The aim of this program was to “improve the public perception of the industry and the way in which it is portrayed within the education system” and the details were laid out in a 1994 paper presented at the national industry conference.
“By assisting the wider understanding of petroleum matters, the industry will enhance its own viability and ultimately its long-term survival,” it said. “An involvement in education can create familiarity and reach the people who have a stake in the industry’s future. Contributions to education identify a company as a good corporate citizen.”

An image of future Australia prime minister Tony Abbott at the launch of “The Big Book of Oil and Gas” produced by the oil industry at a Canberra High School in May/June 1997.

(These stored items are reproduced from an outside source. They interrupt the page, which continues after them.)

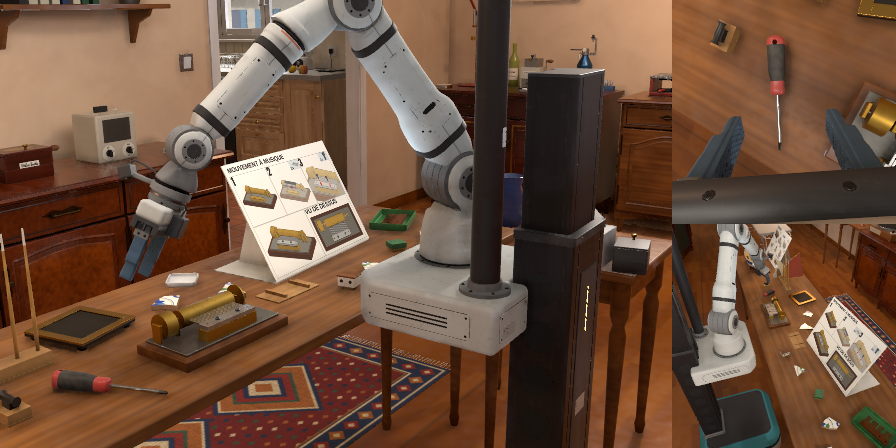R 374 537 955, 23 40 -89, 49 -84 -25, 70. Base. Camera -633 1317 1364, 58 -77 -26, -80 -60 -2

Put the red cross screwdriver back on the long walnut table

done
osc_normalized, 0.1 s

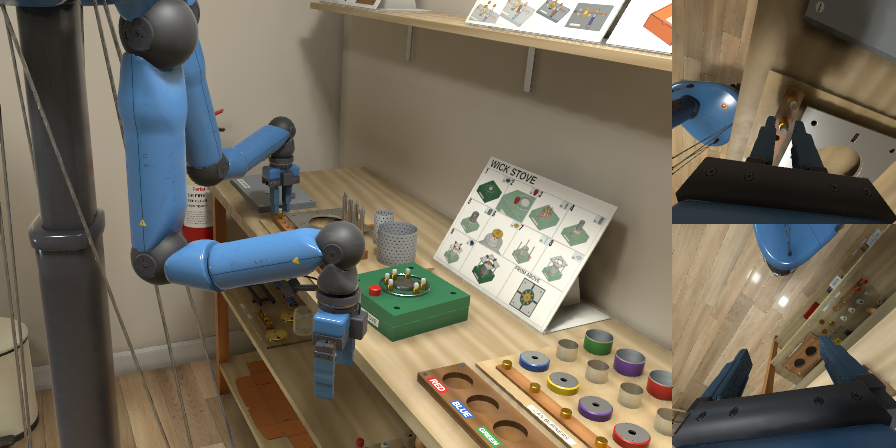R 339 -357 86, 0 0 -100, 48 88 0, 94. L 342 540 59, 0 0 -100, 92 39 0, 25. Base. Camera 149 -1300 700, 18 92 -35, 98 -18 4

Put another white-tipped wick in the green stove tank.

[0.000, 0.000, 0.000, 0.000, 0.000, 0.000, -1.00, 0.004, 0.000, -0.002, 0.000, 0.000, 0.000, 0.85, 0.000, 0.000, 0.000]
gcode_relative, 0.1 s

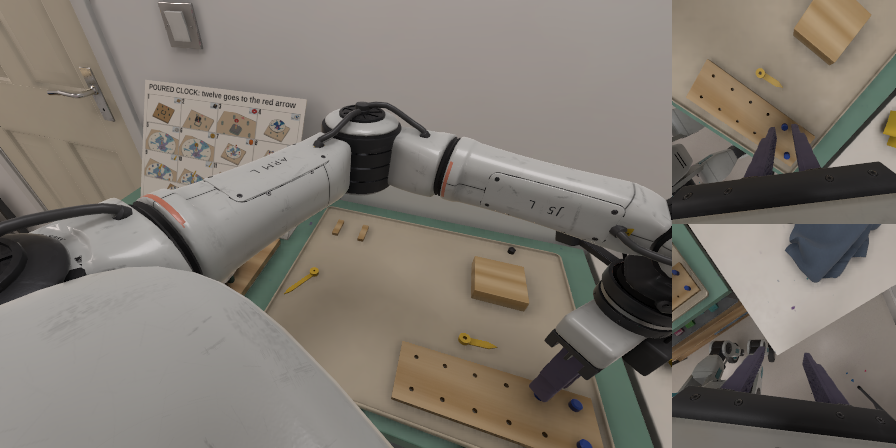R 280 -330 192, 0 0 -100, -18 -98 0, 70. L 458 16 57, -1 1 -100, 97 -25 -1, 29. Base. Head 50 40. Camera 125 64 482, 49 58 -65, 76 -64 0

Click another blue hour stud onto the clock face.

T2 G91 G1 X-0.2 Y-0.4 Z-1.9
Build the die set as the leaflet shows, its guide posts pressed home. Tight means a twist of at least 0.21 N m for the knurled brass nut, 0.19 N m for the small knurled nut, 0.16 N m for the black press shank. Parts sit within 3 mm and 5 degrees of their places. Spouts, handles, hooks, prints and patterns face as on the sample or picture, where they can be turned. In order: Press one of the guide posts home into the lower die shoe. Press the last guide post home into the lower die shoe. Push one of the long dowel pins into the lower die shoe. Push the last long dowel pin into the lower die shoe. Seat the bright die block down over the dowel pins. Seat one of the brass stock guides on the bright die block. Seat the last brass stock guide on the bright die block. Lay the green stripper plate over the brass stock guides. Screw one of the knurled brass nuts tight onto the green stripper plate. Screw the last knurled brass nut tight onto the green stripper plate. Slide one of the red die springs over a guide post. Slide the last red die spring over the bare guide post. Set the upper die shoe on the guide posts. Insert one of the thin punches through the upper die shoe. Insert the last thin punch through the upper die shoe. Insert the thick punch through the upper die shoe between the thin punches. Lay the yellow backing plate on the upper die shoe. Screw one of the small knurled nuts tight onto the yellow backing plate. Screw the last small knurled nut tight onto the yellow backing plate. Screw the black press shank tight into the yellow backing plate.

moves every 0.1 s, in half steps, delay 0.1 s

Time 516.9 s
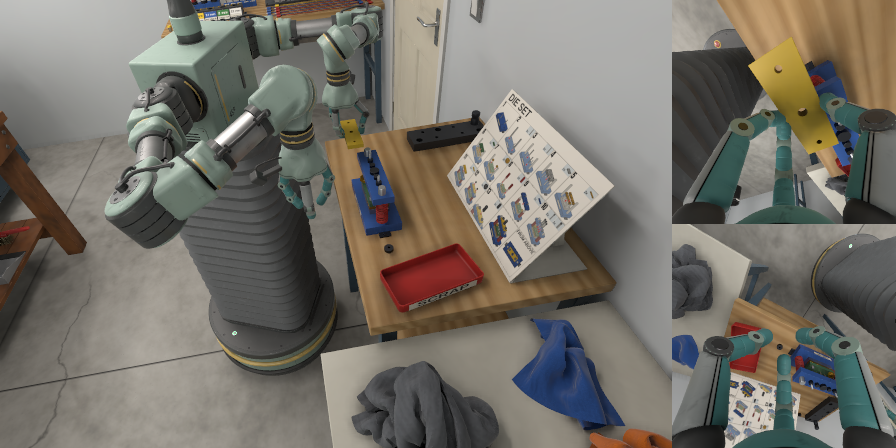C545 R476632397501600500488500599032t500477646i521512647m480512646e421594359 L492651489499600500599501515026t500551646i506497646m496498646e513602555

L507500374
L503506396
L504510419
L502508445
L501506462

The advent of the internet dealt that program a blow, but variations have continued on since, with fossil fuel sponsorship of kids swimming programs, anthropomorphized coal mascots and sports clubs.
Associate Professor Eve Mayes from Deakin University who studies the sponsorship practices, teaching programs and production of school materials by fossil fuel companies, particularly where they talk about climate change, said there were “many questions” about the extent of corporate influence on young people in Australia. She said there had been a withdrawal of public funding for educational institutions that has often left them vulnerable to overtures from large corporate sponsors or philanthropic organizations where there is no clarity about who is provided the money, or a particular view about how it should be spent.
“I think it’s quite insidious, it’s an attempt to creep into settings where children and young people are learning and shape how they perceive companies that continue to produce fossil fuels,” Mayes said.
Of particular concern, Mayes said, was the power dynamic that is created when it comes to private philanthropy or corporate sponsorship as often the institution that is receiving the gift can feel obligated or loyal to the donor, and so becomes reluctant to criticize them.
“The big question in all this is who benefits? Who benefits from fossil fuel companies providing these resources, financially or otherwise in settings where children and young people play and learn?” she said. “And, is it in the best interests of children and young people to be supported through the resources of an industry with a commercial interest? Especially as young people will inherit this world.”